Inspiration

Our team was drawn to this challenge due to the bioengineering backgrounds of some of our team members. In many of our chemistry and anatomy classes, we have learned about the application and importance of enzymes. Enzymes affect chemical reactions that are happening in our bodies every day. This project gave us the opportunity to further extend our knowledge and use our computer science skills to solve the challenge. This project is just one of the many pieces of the puzzle that come together to help us understand the complexity of living things.

What it does

Our project takes the reactants and products of a chemical reaction in the form of SMILES and translates it into a machine-readable format. This is done by tokenizing individual molecules for relevant chemical features. The tokenization is inspired by byte-pair-encoding that is utilized in NLP. It is able to recognize recurring subunits across databases that may be of importance. These tokens are then assigned unique IDs using a dictionary so that they can be input into our model. Each reaction is input as a series of tokens. We used a Long short-term memory (LSTM) artificial recurrent neural network (RNN) to train our classifier.

How we built it

We used Google Colab to work in a collaborative coding setting. To translate the given data to meaningful input to our machine, we used SMILES Pair Encoding. SMILES PE learns the vocabulary of SMILES substrings from the ChEMBL dataset and uses the vocabulary to tokenize the values. We then created our own library of the tokens and assigned unique IDs to each token. The IDs/tokens present in each reaction were then input into our model. The model was trained using a LSTM RNN. A model was used to predict the class of the enzyme (the first EC number). The training set was then split by the main class of each reaction and 7 subclass models were trained to predict the subclasses. When evaluating the models, the main model first predicted the class of the reaction; the reaction was then fed into the corresponding submodel to determine the second EC number.

Challenges we ran into

  • Determining a way to represent and quantize the SMILES input

Our team looked at several different methods to extract key features from SMILES such as using DeepChem featurizers. Ultimately we chose to use SMILES PE as it creates chemically explainable and human-readable SMILES substrings to be used as tokens.

  • Determining good hyperparameter values for our RNN

Our team experimented with using different batch sizes, epochs and other hyperparameters to see what gave the best results. A particular challenge was balancing the accuracy of the model with both the risk of overfitting, as well as the runtime of fitting the model.

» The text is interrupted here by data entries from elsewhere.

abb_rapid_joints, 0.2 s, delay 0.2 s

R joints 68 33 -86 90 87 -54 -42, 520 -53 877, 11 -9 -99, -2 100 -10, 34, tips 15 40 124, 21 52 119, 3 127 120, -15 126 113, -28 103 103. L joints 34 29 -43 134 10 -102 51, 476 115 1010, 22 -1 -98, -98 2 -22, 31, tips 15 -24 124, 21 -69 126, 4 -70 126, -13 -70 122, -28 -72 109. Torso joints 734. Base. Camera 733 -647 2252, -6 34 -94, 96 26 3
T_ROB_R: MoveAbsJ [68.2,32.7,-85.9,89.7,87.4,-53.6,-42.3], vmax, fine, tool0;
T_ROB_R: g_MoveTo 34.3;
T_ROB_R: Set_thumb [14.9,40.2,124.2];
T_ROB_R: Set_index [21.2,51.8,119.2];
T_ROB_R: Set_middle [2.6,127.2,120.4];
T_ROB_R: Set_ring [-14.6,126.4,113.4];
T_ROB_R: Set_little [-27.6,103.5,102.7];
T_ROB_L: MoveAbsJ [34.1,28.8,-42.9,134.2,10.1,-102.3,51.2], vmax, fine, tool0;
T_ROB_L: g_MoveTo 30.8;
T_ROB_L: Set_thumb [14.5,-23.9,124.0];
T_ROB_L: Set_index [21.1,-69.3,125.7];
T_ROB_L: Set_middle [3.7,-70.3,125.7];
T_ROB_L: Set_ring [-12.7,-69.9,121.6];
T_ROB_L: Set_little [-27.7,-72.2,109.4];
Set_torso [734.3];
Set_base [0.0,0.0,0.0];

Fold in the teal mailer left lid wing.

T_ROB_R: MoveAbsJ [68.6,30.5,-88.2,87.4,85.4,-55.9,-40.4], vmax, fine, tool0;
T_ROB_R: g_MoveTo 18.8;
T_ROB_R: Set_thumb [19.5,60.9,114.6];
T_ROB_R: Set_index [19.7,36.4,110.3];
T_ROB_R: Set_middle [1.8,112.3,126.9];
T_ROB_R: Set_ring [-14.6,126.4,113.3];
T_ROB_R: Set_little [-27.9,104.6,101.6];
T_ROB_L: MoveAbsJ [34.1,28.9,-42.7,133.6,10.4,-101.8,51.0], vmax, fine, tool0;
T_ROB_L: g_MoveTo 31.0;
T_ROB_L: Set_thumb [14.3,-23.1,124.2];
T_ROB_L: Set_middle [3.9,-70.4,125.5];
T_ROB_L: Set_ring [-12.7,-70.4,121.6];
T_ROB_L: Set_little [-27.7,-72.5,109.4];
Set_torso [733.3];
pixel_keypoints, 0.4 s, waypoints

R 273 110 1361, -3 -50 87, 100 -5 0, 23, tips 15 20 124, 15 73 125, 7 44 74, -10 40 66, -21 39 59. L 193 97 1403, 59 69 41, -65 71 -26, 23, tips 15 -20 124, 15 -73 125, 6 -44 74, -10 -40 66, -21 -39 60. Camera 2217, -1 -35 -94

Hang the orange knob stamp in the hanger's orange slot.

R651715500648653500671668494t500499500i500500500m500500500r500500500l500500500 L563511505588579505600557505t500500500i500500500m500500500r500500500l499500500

Accomplishments that we're proud of

  • This was everyone on the team's first time making a deep learning (DL) model. It was exciting to see everything come together!
  • This was also our team's first time working with NLP and tokenization! Finding a way to preserve key information and features while quantizing the data was something new and of great importance to us.
  • Our model was able to classify reactions for the first EC number with an accuracy of 79%! We were surprised and excited about this result!
  • For our team, this was one of the first projects that we worked on to bridge the gap between chemistry and computer science. It was interesting to see the intersection between the two fields and the breadth of applications for DL.

What we learned

  • We learned about processing language and string inputs to extract useful and quantifiable features.
  • We learned how to build and test deep learning models using TensorFlow Keras.
  • We learned about different tools and APIs for working with ML such as Google Colab.

Using Google Colab, we were able to run our model using a NVIDIA Tesla K80 GPU. This was incredibly useful, as without the GPU our model would have taken several hours to fit. With the use of Google Colab, we were able to do this in a matter of minutes.

What's next for Denatured

  • Using a larger training dataset to cover more inputs and EC classifications.
  • Considering different DL models to tackle the problem.